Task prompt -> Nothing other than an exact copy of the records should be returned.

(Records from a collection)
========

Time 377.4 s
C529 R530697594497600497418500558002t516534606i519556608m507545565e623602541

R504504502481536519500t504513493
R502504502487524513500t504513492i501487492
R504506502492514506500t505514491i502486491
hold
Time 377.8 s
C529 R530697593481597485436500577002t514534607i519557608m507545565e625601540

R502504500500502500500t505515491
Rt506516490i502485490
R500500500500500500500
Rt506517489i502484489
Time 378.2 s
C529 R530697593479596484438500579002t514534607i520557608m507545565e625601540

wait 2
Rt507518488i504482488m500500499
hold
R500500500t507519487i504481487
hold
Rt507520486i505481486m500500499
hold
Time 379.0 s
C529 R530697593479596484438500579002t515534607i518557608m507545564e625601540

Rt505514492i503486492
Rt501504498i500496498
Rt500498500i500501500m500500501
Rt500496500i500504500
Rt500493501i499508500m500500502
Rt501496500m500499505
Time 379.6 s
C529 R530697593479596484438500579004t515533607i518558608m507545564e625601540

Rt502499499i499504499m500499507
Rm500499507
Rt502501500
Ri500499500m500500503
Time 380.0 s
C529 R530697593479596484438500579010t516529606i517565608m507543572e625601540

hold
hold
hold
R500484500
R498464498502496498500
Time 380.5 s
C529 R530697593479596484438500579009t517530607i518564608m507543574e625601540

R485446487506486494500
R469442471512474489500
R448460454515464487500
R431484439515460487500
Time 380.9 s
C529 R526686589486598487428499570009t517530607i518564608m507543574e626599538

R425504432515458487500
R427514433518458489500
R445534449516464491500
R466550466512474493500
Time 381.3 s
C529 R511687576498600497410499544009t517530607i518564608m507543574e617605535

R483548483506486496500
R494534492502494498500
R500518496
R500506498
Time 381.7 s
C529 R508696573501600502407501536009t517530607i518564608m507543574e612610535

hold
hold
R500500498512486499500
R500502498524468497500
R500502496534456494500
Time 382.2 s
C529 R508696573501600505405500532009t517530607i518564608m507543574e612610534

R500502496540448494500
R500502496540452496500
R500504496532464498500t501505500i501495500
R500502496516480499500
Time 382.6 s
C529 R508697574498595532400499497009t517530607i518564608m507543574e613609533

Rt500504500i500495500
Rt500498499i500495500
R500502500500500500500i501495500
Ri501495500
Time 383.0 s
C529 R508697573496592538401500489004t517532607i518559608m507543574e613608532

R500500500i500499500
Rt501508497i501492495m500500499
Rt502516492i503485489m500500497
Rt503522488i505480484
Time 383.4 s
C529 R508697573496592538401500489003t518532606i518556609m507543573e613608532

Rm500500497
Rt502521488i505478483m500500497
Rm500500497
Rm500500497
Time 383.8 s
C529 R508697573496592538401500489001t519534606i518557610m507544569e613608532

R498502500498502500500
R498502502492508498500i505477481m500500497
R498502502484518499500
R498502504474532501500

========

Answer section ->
Time 377.4 s
C529 R530697594497600497418500558002t516534606i519556608m507545565e623602541

R504504502481536519500t504513493
R502504502487524513500t504513492i501487492
R504506502492514506500t505514491i502486491
hold
Time 377.8 s
C529 R530697593481597485436500577002t514534607i519557608m507545565e625601540

R502504500500502500500t505515491
Rt506516490i502485490
R500500500500500500500
Rt506517489i502484489
Time 378.2 s
C529 R530697593479596484438500579002t514534607i520557608m507545565e625601540

wait 2
Rt507518488i504482488m500500499
hold
R500500500t507519487i504481487
hold
Rt507520486i505481486m500500499
hold
Time 379.0 s
C529 R530697593479596484438500579002t515534607i518557608m507545564e625601540

Rt505514492i503486492
Rt501504498i500496498
Rt500498500i500501500m500500501
Rt500496500i500504500
Rt500493501i499508500m500500502
Rt501496500m500499505
Time 379.6 s
C529 R530697593479596484438500579004t515533607i518558608m507545564e625601540

Rt502499499i499504499m500499507
Rm500499507
Rt502501500
Ri500499500m500500503
Time 380.0 s
C529 R530697593479596484438500579010t516529606i517565608m507543572e625601540

hold
hold
hold
R500484500
R498464498502496498500
Time 380.5 s
C529 R530697593479596484438500579009t517530607i518564608m507543574e625601540

R485446487506486494500
R469442471512474489500
R448460454515464487500
R431484439515460487500
Time 380.9 s
C529 R526686589486598487428499570009t517530607i518564608m507543574e626599538

R425504432515458487500
R427514433518458489500
R445534449516464491500
R466550466512474493500
Time 381.3 s
C529 R511687576498600497410499544009t517530607i518564608m507543574e617605535

R483548483506486496500
R494534492502494498500
R500518496
R500506498
Time 381.7 s
C529 R508696573501600502407501536009t517530607i518564608m507543574e612610535

hold
hold
R500500498512486499500
R500502498524468497500
R500502496534456494500
Time 382.2 s
C529 R508696573501600505405500532009t517530607i518564608m507543574e612610534

R500502496540448494500
R500502496540452496500
R500504496532464498500t501505500i501495500
R500502496516480499500
Time 382.6 s
C529 R508697574498595532400499497009t517530607i518564608m507543574e613609533

Rt500504500i500495500
Rt500498499i500495500
R500502500500500500500i501495500
Ri501495500
Time 383.0 s
C529 R508697573496592538401500489004t517532607i518559608m507543574e613608532

R500500500i500499500
Rt501508497i501492495m500500499
Rt502516492i503485489m500500497
Rt503522488i505480484
Time 383.4 s
C529 R508697573496592538401500489003t518532606i518556609m507543573e613608532

Rm500500497
Rt502521488i505478483m500500497
Rm500500497
Rm500500497
Time 383.8 s
C529 R508697573496592538401500489001t519534606i518557610m507544569e613608532

R498502500498502500500
R498502502492508498500i505477481m500500497
R498502502484518499500
R498502504474532501500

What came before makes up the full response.